Credito: rendimenti interessanti, ma alcuni rischi non sono ancora pienamente scontati

Manteniamo la nostra posizione difensiva sul credito e privilegiamo la qualità. Le valutazioni sono ora più interessanti in termini di rendimenti, ma i premi al rischio nei mercati High Yield sono ancora prossimi alle medie storiche, mentre quelli dell'Investment Grade in euro si avvicinano ai livelli visti all'apice della crisi del Covid. Di conseguenza, su base relativa preferiamo l'Investment Grade all'High Yield. Nel complesso, il contesto macroeconomico rimane impegnativo ed emergono segni di fondamentali sotto pressione.

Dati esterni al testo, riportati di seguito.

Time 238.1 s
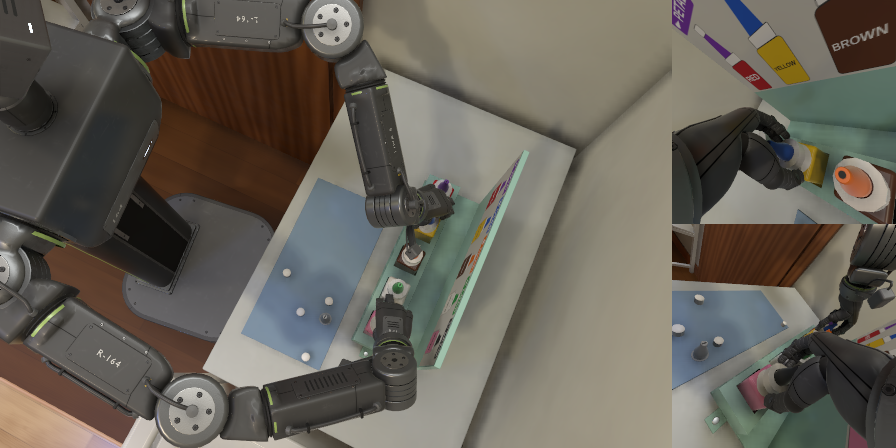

La qualità del credito peggiora e, nel segmento High Yield, intravediamo ora più declassamenti che revisioni al rialzo. Sul fronte delle società, si prevede un deterioramento dei flussi di cassa disponibili. Agli attuali livelli, riteniamo che gli spread dei mercati High Yield non scontino ancora adeguatamente i rischi che le imprese sono chiamate ad affrontare.